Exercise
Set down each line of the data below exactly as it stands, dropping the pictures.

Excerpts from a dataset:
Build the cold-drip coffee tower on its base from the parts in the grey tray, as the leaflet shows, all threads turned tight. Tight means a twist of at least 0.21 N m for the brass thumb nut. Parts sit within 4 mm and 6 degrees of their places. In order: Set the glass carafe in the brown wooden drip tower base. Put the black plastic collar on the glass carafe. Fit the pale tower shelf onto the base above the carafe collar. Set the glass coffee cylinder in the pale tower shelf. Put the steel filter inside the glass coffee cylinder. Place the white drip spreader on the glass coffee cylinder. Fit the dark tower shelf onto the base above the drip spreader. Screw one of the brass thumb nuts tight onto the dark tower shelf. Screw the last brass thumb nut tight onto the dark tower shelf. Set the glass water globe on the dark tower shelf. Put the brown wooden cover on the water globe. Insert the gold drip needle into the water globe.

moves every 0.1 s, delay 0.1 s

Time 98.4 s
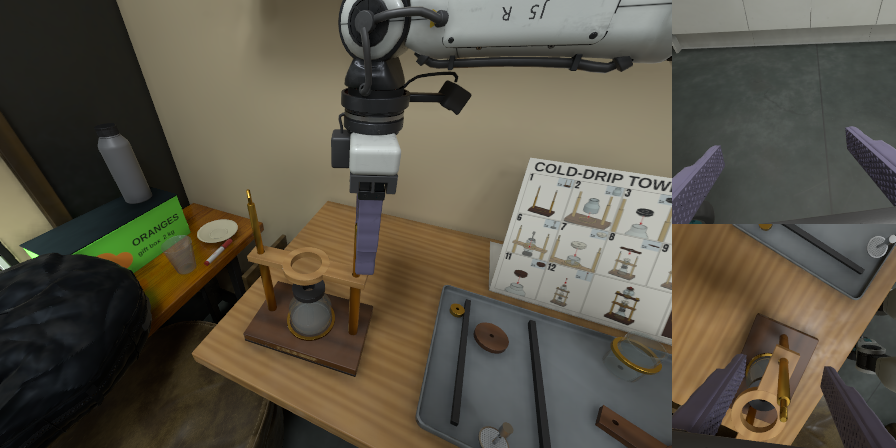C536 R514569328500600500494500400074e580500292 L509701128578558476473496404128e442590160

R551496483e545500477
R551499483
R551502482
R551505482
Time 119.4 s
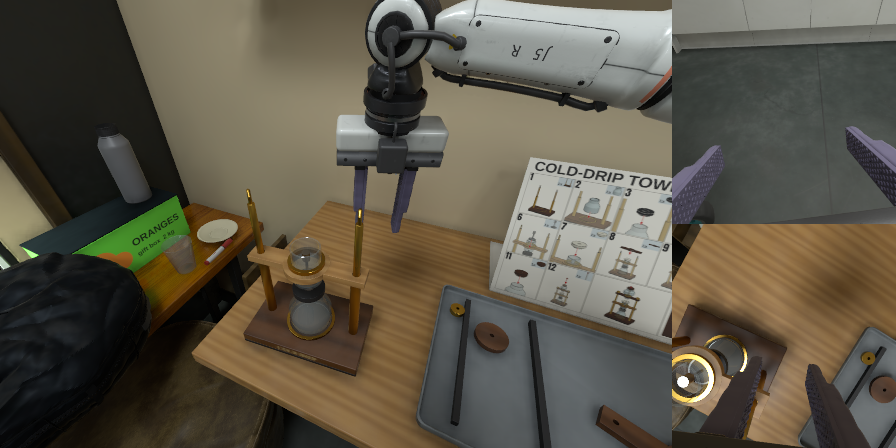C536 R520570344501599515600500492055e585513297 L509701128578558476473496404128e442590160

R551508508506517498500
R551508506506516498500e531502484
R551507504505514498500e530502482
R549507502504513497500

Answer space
Build the cold-drip coffee tower on its base from the parts in the grey tray, as the leaflet shows, all threads turned tight. Tight means a twist of at least 0.21 N m for the brass thumb nut. Parts sit within 4 mm and 6 degrees of their places. In order: Set the glass carafe in the brown wooden drip tower base. Put the black plastic collar on the glass carafe. Fit the pale tower shelf onto the base above the carafe collar. Set the glass coffee cylinder in the pale tower shelf. Put the steel filter inside the glass coffee cylinder. Place the white drip spreader on the glass coffee cylinder. Fit the dark tower shelf onto the base above the drip spreader. Screw one of the brass thumb nuts tight onto the dark tower shelf. Screw the last brass thumb nut tight onto the dark tower shelf. Set the glass water globe on the dark tower shelf. Put the brown wooden cover on the water globe. Insert the gold drip needle into the water globe.

moves every 0.1 s, delay 0.1 s

Time 98.4 s
C536 R514569328500600500494500400074e580500292 L509701128578558476473496404128e442590160

R551496483e545500477
R551499483
R551502482
R551505482
Time 119.4 s
C536 R520570344501599515600500492055e585513297 L509701128578558476473496404128e442590160

R551508508506517498500
R551508506506516498500e531502484
R551507504505514498500e530502482
R549507502504513497500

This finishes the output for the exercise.